PianoBlog_23/07/2006 parte 1.mp3
PianoBlog_23/07/2006 parte 2.mp3
19/07/06: PianoBlog del 18 luglio 2006
Innanzitutto cosa significa "PianoBlog"? L'idea mi è venuta un po' di tempo fa, riflettendo sul fenomeno dei Blog visto come strumento per rendere partecipi dei propri umori i navigatori casuali o gli abituali affezionati di un sito. Il Blog inteso talvolta come diario quotidiano delle proprie impressioni, dei propri sogni, della voglia di fare sentire la propria voce, o di rendere indelebile un'intuizione letteraria immediatamente raccogliendo i commenti dei lettori. Ecco, non so se esiste un analogo fenomeno in chiave musicale, un blog musicale: esprimersi con le note, lasciando da parte le parole. Già da molto tempo una buona parte del mio lavoro sullo strumento è quello dell'improvvisazione totale, partendo dagli umori del momento e lasciando che l'ispirazione porti verso qualche cosa di interessante, a volte si tratta di semplici colori musicali, altre volte si tratta di pezzi di senso compiuto con una chiara connotazione ritmica e melodica. Nel mio passato ne ho lasciati a decine e decine passare sotto le mie dita senza fissarli in qualche modo, talvolta anche con una certa dose di rabbia!

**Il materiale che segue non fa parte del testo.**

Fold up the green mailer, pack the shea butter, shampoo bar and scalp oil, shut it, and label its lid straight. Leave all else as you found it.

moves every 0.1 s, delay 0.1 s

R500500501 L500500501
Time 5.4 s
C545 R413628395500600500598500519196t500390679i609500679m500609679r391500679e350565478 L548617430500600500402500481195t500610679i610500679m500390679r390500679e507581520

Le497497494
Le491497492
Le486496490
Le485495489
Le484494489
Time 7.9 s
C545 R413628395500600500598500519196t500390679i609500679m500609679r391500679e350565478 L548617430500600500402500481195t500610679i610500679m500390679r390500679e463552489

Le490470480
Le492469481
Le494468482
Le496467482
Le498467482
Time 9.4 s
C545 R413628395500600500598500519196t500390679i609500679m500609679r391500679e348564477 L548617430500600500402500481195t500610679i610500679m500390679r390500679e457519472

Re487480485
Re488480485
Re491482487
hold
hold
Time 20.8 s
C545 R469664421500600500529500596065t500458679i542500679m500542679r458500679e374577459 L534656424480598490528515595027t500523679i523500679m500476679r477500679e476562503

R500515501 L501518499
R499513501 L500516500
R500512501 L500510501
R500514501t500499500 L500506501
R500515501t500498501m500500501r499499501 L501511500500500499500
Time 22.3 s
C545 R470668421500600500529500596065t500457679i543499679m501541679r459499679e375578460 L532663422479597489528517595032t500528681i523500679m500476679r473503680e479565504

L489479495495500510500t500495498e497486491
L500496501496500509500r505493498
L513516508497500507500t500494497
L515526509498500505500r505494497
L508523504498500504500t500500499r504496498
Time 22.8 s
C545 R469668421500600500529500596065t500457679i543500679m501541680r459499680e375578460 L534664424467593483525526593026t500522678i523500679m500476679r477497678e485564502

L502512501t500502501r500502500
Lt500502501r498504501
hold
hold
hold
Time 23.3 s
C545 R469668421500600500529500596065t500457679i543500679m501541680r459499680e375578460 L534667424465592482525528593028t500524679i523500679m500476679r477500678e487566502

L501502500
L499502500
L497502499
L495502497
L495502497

Da oggi ho deciso di arricchire lo spazio del mio Blog in questo modo, incominciando da due brani registrati proprio nel pomeriggio appositamente per questo scopo, frutto dell'inquietudine di un presente offuscato nel personale, e dall'inconscio desiderio di vivere al riparo anche dalla conoscenza stessa della distruzione di cui siamo complici ma impotenti spettatori. Un personale modo di esprimere i miei pensieri attraverso le note, senza l'uso della parole, con due brevi brani completamente improvvisati e senza alcuna correzione in fase di edit. Il formato audio è mp3 a 192 kbps.